Content preview from Java Cookbook

Parsing Comma-Separated Data

Problem

You have a string or a file of lines containing comma-separated values (CSV) that you need to read in. Many MS-Windows-based spreadsheets and some databases use CSV to export data.

Solution

Use my CSV class or a regular expression (see Chapter 4).

Discussion

CSV is deceptive. It looks simple at first glance, but the values may be quoted or unquoted. If quoted, they may further contain escaped quotes. This far exceeds the capabilities of the StringTokenizer class (Section 3.3). Either considerable Java coding or the use of regular expressions is required. I’ll show both ways.

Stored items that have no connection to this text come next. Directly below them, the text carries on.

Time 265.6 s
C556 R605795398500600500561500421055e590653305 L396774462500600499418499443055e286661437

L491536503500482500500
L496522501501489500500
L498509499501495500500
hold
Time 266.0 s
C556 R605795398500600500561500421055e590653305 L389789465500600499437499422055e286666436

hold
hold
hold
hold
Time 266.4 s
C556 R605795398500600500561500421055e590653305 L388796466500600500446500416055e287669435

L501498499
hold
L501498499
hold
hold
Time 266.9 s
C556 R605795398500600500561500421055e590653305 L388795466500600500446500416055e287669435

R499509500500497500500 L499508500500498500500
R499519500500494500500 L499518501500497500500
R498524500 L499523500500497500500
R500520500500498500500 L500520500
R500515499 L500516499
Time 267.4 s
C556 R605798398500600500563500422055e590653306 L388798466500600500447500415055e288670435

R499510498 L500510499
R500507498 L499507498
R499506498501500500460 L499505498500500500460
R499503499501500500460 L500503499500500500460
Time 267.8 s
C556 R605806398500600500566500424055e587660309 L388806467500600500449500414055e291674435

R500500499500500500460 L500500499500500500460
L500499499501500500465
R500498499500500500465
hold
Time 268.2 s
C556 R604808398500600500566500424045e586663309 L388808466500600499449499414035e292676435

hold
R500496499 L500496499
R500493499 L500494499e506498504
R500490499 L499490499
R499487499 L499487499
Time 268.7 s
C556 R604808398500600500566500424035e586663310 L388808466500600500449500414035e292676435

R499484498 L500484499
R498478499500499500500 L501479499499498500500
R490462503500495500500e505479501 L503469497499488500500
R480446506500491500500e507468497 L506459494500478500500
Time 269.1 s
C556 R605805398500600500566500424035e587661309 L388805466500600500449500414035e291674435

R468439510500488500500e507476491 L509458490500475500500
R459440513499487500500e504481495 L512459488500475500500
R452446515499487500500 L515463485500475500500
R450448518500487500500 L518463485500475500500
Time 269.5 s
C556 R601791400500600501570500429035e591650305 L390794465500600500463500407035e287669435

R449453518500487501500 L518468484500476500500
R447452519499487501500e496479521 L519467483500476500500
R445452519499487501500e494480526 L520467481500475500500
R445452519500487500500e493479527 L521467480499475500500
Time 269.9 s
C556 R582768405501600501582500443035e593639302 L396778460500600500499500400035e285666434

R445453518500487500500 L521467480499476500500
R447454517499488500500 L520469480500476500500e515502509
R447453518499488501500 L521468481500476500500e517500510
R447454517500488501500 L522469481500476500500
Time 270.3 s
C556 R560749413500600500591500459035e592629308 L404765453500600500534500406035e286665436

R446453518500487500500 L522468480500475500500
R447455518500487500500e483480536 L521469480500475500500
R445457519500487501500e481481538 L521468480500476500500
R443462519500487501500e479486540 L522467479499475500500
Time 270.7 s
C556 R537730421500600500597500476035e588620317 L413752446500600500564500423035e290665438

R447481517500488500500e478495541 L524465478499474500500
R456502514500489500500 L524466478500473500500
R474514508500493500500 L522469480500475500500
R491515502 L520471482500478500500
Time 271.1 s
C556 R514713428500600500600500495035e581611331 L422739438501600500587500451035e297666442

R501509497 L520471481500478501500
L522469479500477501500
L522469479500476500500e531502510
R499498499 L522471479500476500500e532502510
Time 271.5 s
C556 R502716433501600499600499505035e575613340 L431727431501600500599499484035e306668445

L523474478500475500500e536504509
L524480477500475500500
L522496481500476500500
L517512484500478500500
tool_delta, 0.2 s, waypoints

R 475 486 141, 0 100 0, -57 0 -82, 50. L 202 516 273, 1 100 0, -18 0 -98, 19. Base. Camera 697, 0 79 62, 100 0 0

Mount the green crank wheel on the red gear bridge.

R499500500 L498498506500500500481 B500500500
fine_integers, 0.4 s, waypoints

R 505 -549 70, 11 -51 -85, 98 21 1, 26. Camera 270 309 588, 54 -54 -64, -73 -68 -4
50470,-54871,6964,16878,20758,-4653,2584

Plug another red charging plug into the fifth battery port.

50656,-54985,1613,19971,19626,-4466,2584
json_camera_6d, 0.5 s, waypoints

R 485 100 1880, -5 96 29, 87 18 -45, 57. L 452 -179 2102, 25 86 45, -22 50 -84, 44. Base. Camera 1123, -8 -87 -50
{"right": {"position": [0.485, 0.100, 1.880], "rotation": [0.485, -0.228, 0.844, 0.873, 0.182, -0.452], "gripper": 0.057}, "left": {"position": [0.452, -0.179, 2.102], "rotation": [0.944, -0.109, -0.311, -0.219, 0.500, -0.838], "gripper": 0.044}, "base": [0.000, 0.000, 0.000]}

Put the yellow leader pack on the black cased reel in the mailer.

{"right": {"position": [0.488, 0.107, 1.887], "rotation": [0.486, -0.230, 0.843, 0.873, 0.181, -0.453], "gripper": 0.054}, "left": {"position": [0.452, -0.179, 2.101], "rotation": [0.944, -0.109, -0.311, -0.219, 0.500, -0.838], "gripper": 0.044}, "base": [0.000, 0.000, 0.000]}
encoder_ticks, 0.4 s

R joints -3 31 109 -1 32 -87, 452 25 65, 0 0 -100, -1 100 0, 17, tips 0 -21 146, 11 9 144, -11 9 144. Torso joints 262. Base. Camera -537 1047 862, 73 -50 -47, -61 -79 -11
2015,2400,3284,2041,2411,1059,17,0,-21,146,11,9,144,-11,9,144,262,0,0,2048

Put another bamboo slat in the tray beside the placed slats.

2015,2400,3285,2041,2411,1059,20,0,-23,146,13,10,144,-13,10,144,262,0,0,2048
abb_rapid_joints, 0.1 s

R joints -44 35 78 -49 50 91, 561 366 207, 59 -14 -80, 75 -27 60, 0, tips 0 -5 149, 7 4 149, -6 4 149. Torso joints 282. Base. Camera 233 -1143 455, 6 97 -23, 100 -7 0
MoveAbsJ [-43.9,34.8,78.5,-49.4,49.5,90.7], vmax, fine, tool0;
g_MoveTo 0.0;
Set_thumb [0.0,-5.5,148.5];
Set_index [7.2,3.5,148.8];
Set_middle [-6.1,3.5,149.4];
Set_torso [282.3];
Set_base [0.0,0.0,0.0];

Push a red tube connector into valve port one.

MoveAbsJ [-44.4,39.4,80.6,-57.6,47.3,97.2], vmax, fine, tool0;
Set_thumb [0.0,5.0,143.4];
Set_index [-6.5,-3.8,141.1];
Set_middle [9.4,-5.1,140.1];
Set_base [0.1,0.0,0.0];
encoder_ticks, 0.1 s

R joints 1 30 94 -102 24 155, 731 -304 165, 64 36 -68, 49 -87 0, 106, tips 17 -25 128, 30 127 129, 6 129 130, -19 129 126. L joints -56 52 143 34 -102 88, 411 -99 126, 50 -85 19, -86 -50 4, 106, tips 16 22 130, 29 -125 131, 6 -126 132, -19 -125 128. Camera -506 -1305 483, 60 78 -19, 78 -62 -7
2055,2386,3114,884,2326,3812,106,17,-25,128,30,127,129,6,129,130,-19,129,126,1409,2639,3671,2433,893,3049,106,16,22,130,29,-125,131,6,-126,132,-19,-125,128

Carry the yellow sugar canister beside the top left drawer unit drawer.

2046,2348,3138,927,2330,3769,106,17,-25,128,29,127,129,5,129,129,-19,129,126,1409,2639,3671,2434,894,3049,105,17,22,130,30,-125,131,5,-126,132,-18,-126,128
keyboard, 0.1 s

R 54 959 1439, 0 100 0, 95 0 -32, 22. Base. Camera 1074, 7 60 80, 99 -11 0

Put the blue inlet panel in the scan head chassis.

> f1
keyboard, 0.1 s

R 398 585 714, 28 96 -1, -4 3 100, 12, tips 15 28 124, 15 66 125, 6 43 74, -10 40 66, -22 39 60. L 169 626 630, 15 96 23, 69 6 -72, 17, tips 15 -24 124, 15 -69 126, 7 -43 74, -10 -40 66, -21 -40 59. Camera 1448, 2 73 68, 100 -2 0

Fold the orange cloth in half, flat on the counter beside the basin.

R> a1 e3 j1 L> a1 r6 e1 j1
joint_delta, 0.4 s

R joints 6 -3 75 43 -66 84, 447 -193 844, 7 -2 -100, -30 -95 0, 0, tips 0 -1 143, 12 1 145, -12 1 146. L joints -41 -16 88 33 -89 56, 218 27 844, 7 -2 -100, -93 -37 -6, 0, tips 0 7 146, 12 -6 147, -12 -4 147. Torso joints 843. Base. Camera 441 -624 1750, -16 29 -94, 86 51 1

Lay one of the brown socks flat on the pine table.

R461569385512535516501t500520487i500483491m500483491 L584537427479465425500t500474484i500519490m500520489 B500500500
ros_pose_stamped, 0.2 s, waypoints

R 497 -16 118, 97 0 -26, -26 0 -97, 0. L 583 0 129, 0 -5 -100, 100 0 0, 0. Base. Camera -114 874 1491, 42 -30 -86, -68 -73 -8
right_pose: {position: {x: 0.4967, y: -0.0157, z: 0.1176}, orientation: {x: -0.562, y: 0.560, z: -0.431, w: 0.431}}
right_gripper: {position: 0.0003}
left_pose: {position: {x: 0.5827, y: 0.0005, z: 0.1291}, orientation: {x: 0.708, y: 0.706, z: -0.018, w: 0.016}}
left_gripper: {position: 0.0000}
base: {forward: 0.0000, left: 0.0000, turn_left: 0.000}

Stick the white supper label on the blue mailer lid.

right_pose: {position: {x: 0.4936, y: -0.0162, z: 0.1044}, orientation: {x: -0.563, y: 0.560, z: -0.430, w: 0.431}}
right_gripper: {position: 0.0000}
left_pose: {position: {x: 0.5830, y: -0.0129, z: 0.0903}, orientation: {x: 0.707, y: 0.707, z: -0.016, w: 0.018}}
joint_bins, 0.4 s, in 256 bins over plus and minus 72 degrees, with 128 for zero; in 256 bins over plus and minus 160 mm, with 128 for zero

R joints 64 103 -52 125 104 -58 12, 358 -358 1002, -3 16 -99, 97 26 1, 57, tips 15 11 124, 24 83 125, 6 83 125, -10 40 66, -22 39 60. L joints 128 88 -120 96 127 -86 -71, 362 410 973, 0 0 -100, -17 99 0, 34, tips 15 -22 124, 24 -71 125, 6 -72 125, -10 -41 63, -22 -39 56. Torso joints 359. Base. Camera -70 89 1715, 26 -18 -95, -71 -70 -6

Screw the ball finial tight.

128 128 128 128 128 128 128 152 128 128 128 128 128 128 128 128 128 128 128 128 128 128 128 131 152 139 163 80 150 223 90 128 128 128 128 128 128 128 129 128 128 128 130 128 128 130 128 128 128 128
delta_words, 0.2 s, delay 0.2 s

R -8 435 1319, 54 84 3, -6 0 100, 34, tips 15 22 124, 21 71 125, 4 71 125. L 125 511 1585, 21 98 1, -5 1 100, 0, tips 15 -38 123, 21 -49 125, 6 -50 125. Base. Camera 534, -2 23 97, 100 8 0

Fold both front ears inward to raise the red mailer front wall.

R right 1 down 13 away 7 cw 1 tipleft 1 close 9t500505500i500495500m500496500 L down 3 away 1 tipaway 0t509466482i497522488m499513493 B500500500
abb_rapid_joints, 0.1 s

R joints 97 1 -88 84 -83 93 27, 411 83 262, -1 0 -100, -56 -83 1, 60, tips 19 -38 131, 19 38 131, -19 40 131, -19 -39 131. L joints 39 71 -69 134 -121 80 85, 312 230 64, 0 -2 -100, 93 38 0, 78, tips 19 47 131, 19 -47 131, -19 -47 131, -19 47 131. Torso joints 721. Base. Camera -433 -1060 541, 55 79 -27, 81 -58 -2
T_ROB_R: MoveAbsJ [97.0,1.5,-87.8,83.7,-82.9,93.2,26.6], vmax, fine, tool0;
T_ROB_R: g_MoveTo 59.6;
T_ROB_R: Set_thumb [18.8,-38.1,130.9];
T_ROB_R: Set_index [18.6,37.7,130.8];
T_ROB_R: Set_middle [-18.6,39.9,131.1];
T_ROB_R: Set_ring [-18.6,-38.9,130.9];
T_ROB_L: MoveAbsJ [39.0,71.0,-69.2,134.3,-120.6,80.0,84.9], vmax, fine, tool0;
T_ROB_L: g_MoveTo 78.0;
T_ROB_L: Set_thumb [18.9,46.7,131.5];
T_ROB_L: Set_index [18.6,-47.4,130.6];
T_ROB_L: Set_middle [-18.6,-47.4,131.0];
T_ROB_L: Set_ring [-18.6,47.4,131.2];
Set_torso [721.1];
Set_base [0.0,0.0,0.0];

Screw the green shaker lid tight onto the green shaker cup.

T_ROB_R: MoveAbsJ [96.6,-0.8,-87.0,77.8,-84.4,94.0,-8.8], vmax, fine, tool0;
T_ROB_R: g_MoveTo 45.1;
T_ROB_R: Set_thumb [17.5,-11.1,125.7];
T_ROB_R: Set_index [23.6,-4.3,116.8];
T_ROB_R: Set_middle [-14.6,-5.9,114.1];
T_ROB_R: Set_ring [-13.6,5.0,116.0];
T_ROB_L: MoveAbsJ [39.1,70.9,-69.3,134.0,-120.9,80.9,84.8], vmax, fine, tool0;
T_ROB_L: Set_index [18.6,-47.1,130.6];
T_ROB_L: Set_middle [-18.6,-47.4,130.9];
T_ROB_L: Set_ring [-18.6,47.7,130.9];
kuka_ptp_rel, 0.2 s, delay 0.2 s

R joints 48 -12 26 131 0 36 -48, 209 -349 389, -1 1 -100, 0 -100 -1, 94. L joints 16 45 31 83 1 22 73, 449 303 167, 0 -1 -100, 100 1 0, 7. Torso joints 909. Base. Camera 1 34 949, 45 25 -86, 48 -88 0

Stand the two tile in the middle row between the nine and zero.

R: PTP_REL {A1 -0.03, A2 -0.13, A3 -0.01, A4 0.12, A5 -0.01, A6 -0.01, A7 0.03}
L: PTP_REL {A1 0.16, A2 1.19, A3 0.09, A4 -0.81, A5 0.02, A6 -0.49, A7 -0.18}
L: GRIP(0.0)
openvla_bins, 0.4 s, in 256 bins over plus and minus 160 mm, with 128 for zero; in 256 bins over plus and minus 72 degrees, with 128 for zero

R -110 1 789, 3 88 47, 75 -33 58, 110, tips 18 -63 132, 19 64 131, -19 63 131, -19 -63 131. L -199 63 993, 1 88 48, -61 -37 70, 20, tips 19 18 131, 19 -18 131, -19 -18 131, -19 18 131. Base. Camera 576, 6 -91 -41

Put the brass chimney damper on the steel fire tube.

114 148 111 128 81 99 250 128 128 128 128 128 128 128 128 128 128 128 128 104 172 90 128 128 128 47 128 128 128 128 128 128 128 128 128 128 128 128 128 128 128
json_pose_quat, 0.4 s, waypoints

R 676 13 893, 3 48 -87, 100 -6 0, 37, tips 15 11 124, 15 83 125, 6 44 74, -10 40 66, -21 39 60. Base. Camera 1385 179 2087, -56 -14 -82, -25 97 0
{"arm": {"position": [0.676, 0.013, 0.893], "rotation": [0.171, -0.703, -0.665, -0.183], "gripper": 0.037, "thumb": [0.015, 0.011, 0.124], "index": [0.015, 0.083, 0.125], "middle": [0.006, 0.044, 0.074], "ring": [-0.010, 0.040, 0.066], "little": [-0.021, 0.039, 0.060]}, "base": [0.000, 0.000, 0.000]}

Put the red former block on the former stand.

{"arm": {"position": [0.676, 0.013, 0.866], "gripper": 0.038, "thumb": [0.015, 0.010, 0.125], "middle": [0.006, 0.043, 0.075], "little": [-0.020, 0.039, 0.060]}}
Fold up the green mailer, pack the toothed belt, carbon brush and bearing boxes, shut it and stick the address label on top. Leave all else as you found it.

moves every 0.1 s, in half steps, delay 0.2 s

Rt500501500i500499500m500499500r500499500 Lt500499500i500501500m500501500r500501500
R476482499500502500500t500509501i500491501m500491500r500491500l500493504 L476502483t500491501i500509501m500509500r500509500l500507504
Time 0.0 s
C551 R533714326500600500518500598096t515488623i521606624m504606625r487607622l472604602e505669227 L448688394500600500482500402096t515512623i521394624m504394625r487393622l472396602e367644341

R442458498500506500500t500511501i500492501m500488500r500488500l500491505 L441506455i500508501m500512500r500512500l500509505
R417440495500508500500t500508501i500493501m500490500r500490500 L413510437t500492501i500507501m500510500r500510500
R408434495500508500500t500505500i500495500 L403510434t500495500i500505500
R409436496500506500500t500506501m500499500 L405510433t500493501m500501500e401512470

First, a Java program. Assume for now that we have a class called CSV that has a no-argument constructor, and a method called parse( ) that takes a string representing one line of the input file. The parse( ) method returns a list of fields. For flexibility, this list is returned as an Iterator (see Section 7.5). I simply use the Iterator’s hasNext( ) method to control the loop, and its next( ) method to get the next object.

import java.util.*;

/* Simple demo of CSV parser class.
 */
public class CSVSimple {    
    public static void main(String[] args) {
        CSV parser = new CSV(  );
        Iterator it = parser.parse(
            "\"LU\",86.25,\"11/4/1998\",\"2:19PM\",+4.0625");
        while (it.hasNext(  )) {
            System.out.println(it.next(  ));
        }
    }
}

After the quotes are escaped, the string being parsed is actually the following:

"LU",86.25,"11/4/1998","2:19PM",+4.0625

Running CSVSimple yields the following output:

> java ...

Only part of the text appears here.